Dias atrás eu quase sofri um acidente. Estava na rodovia, um carro perdeu o controle na minha frente e de repente eu me vi entrando numa bolha de silêncio, em que o tempo passava mais devagar e eu só pensava o suficiente para executar um passo após o outro, o necessário para desviar do veículo enquanto a outra parte do meu cérebro parecia estar em negação. Eu tinha, ao mesmo tempo, a certeza de que algo de muito ruim iria acontecer e a convicção de que aquilo não estava de fato ocorrendo, de que seria um sonho ou uma simulação.
O que aconteceu comigo neste dia foi insustentavelmente leve.
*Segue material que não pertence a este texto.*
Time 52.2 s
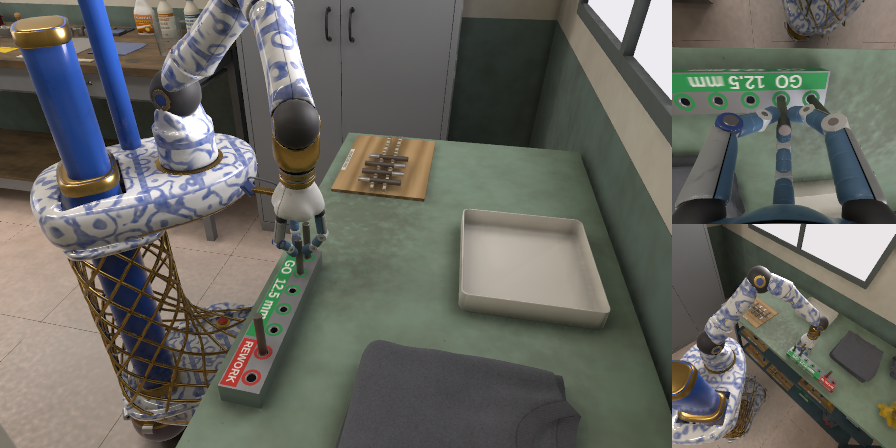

Foi tão pungente e marcante, rompeu tão abruptamente um estado de normalidade que, ao não se encaixar no resto do sentido da minha vida de até então, acabou se transformando em uma memória solta, perdida, que não sei como interpretar ou para que acionar. Entendo assim o sentimento que Milan Kundera atribui ao modo de se lidar com a História em seu livro mais famoso.
Faz-se tanto escarcéu em torno da importância da memória para que se evite “os erros do passado”, usa-se tanto apelo emotivo ao se discutir períodos específicos da História, com a justificativa de que a lembrança da dor poupará as próximas gerações do mesmo sofrimento, mas quando o perigo de fato se aproxima, enxerga-se apenas um palmo à frente do rosto, esquece-se a perspectiva geral que o conhecimento historiográfico se propõe a oferecer.
Os inimigos da liberdade são os maiores enunciadores da lógica do aprimoramento humano pela compreensão do passado, por isso entoam reiteradamente o jargão “vai estudar história”. São os primeiros, contudo, a menosprezar os indícios de reincidência de tudo aquilo que tem a ver com controle arbitrário, centralização absoluta e homogeneização por segregação do diferente. Há uma fetichização da empatia pelos homens do passado, enquanto os que sofrem nas mãos dos árbitros carrascos de suas sortes nos dias de hoje são, não só ignorados, como condenados.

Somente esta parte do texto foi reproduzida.